Cannabis giant to slash its workforce by 60% as the legal pot industry’s recent boom goes bust amid a haze of fingerpointing

February 9, 2023, 6:49 PM UTC
Canopy Growth facility in Canada.
Chris Roussakis/Bloomberg via Getty Images

Canopy Growth, backed by Corona beermaker Constellation Brands Inc., will close major operations and cut 60% of its jobs as it says Canada’s marijuana industry has failed to meet expectations due to competition from a thriving black market.

The scaling back of Canada’s second-largest pot producer is the second restructuring in less than 12 months. Together with job cuts announced in April, Canopy estimates it can save as much as C$310 million ($230 million) and be profitable, helping it become the right size for Canada, and enter the US through Canopy USA. On a conference call, Chief Executive Officer David Klein cited Canada’s thriving illicit market for revenue declines. 

“Today, there are two very different cannabis markets in Canada. One that’s legal, highly taxed and regulated, and one that’s thriving and illicit,” he said, estimating that the black market represents about 40% of Canada’s overall cannabis sales. That has meant that the $7 billion marijuana market that was supposed to materialize in Canada hasn’t come to fruition, Klein said, and forces companies like his to try to compete on price with illegal operators who don’t have to pay taxes.

The company will move to an “asset-light” model in Canada, sourcing many of its products from outside parties. The changes mean the end of Canopy’s cannabis cultivation facility in Smiths Falls, Ontario. Headcount across the business will fall by 800 positions, the company said in a statement Thursday.

Shares fell as much as 18% in Thursday trading.  

It’s a massive shakeup for a business that was once the standard-bearer for Canada’s pot sector after Prime Minister Justin Trudeau’s government legalized the use of recreational marijuana in 2018. That same year, Constellation, the marketer of Corona beer and Robert Mondavi wines, struck a multibillion-dollar deal that gave it a 38% stake in the cannabis firm.

Canopy’s complaints about competition from the black market echo those made in California and other US states, as the marijuana industry lobbies for tax cuts, the ability to open more locations and other regulations that could favor it.
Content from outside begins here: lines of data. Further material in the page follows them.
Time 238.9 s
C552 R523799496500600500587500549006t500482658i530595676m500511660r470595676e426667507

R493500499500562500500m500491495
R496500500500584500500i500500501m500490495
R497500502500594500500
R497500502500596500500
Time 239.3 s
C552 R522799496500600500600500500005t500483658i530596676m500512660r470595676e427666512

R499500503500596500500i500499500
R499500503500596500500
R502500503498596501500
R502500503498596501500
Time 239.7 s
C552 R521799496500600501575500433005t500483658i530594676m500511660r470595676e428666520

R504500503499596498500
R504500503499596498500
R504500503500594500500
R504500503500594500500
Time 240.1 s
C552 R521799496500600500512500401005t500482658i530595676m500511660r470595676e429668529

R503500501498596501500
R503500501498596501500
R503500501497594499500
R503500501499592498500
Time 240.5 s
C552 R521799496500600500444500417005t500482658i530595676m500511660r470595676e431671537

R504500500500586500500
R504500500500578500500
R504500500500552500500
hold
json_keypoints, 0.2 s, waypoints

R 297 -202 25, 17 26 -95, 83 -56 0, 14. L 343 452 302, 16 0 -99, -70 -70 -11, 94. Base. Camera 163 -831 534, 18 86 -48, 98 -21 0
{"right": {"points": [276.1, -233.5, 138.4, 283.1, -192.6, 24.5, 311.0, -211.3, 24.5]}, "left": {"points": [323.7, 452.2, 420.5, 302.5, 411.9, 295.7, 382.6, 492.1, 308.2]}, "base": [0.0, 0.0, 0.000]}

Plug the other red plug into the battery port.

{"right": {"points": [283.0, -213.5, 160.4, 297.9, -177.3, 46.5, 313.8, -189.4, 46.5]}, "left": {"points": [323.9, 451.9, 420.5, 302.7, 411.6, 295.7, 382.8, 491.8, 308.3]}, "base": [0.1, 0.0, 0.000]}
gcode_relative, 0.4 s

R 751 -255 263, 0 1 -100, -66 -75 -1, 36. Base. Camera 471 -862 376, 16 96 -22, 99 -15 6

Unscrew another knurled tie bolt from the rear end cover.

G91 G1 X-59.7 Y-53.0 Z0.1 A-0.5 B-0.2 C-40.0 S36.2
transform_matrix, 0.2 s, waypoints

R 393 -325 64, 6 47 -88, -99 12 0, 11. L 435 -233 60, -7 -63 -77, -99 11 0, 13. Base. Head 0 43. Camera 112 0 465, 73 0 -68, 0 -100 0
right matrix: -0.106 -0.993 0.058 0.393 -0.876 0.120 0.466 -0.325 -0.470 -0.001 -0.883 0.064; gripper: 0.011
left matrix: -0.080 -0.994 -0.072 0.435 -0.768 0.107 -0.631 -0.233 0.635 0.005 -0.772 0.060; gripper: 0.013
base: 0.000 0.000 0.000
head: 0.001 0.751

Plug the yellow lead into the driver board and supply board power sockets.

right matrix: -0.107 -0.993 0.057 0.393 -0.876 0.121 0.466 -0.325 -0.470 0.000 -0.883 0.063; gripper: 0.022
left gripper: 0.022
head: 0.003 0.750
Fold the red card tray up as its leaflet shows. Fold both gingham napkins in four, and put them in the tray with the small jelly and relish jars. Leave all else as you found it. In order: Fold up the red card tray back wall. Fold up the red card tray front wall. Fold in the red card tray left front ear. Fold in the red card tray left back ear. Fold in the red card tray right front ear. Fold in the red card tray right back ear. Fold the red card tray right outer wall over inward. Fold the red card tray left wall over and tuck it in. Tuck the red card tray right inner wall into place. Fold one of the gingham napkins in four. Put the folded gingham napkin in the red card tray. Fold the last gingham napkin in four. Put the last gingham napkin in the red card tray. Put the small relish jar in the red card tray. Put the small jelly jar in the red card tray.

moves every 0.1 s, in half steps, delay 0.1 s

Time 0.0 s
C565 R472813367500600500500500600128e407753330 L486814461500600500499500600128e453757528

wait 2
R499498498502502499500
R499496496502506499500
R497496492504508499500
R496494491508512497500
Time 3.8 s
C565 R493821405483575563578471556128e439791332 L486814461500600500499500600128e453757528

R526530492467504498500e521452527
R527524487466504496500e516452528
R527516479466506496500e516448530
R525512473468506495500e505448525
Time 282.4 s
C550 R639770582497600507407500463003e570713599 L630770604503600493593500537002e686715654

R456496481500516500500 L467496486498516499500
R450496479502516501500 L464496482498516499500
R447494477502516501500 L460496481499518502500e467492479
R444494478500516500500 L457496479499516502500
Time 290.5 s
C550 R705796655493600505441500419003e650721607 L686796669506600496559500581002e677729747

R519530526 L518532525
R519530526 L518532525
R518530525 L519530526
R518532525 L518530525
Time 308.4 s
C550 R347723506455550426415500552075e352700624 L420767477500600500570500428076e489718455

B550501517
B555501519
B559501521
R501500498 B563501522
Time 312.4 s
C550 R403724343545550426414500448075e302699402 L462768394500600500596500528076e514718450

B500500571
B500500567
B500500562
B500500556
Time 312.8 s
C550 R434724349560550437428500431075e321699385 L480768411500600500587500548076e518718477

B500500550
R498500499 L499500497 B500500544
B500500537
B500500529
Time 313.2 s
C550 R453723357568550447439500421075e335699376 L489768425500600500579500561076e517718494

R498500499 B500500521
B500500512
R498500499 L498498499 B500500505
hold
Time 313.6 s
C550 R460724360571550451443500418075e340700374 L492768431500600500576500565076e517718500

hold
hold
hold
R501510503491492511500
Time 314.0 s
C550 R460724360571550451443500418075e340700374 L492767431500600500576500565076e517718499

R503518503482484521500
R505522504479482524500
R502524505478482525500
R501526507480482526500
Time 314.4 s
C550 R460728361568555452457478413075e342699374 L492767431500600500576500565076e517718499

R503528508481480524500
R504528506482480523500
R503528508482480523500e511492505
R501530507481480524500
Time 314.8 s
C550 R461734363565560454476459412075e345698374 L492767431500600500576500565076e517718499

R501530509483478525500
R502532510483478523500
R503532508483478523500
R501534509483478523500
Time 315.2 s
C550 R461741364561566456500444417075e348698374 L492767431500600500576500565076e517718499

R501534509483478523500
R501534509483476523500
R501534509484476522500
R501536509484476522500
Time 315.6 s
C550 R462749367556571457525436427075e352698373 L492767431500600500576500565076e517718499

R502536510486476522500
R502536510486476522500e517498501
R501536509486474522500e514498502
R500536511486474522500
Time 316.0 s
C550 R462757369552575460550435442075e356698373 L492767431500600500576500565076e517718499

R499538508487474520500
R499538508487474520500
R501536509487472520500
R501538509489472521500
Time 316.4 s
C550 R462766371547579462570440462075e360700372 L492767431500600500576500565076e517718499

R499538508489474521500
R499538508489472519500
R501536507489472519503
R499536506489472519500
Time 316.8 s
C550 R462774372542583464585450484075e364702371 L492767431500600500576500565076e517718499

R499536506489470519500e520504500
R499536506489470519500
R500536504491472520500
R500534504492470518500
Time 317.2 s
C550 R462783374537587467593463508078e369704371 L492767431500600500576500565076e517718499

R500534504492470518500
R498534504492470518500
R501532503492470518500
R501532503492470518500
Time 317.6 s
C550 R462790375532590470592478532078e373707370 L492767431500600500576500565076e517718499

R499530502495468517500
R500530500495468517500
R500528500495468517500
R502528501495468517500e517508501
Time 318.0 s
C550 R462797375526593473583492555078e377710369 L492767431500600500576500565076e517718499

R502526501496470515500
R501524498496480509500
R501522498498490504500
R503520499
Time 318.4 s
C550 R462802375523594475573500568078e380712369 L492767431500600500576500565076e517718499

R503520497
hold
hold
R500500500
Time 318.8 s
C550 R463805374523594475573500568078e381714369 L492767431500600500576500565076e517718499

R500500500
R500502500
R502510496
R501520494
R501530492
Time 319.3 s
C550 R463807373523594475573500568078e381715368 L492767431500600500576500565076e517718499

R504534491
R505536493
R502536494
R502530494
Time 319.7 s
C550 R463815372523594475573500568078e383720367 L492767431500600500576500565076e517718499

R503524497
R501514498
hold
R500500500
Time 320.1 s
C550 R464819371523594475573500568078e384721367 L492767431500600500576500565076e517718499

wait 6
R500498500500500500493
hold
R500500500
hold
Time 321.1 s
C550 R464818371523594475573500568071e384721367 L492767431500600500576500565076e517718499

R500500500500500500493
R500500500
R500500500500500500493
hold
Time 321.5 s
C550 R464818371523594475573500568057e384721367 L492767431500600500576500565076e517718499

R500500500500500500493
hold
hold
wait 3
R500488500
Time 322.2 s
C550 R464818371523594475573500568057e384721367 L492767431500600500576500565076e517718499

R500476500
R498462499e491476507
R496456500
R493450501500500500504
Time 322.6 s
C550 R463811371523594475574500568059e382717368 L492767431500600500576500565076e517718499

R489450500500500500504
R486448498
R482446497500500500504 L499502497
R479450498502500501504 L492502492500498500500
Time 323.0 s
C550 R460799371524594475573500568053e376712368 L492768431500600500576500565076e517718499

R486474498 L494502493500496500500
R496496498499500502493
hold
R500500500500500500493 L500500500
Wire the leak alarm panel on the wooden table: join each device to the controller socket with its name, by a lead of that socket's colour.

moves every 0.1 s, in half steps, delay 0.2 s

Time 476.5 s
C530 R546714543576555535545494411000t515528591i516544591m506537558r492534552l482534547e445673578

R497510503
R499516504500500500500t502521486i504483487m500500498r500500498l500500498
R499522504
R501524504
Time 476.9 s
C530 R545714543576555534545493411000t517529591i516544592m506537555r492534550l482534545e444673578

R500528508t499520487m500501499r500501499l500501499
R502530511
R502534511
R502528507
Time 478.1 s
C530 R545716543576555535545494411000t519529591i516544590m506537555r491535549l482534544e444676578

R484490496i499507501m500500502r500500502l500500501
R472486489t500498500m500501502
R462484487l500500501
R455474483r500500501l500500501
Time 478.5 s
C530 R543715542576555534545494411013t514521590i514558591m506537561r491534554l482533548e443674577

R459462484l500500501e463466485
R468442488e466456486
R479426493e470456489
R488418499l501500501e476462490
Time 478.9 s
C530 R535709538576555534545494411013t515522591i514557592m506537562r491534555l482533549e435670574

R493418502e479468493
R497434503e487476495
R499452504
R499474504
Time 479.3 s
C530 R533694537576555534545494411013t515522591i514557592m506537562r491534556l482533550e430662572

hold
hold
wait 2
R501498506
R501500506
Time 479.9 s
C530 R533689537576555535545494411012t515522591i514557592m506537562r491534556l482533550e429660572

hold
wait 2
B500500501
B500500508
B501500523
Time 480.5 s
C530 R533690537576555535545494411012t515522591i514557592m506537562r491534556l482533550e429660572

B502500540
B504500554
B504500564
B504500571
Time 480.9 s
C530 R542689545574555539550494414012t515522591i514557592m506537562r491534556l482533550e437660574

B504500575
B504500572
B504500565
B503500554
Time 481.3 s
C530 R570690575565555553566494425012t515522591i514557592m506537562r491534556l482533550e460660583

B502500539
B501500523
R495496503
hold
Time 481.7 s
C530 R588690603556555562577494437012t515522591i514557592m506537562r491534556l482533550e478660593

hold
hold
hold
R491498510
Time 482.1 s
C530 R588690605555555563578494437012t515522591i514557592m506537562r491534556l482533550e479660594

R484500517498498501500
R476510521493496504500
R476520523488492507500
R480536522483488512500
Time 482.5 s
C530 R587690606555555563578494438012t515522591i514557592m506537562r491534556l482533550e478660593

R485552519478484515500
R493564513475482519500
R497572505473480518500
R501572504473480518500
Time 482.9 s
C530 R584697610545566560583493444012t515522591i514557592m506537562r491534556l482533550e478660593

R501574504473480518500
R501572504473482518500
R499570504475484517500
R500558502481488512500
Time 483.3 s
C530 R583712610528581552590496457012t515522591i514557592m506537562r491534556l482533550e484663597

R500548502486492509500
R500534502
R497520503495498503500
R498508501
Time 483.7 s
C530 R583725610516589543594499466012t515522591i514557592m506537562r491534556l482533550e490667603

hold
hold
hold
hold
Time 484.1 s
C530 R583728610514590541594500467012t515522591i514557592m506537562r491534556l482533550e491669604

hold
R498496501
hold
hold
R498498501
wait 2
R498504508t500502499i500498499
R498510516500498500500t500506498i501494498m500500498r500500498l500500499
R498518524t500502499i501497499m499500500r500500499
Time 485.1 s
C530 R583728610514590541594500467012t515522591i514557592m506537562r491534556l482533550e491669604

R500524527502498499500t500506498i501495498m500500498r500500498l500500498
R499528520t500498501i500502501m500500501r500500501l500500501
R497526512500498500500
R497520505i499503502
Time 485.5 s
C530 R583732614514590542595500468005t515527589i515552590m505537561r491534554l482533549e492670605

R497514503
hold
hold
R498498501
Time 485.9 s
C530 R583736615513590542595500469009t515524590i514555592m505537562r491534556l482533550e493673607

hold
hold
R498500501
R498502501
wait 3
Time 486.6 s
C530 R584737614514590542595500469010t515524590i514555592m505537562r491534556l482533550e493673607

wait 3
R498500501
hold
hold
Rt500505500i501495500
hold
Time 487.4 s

Canopy was Canada’s most valuable marijuana company — now it’s second to Tilray Inc. — and at one point its stock-market value rose to nearly $20 billion. But business results have fallen far short of expectations and it has never been able to fully realize Constellation’s high hopes for pot-infused beverages. 

The company recorded just C$101 million in revenue for the fiscal third quarter ended Dec. 31 and lost C$88 million on an adjusted basis, before interest, taxes, depreciation and amortization. 

“Canopy must reach profitability to achieve our ambition of long-term North American cannabis market leadership,” Klein said in the statement. 

Many of the job cuts will happen right away. The measure will save an estimated C$140 million to C$160 million in cost of goods and administrative expenses over the next year, putting Canopy’s Canadian business on a path to breaking even on an adjusted Ebitda basis in fiscal 2024, Chief Financial Officer Judy Hong said.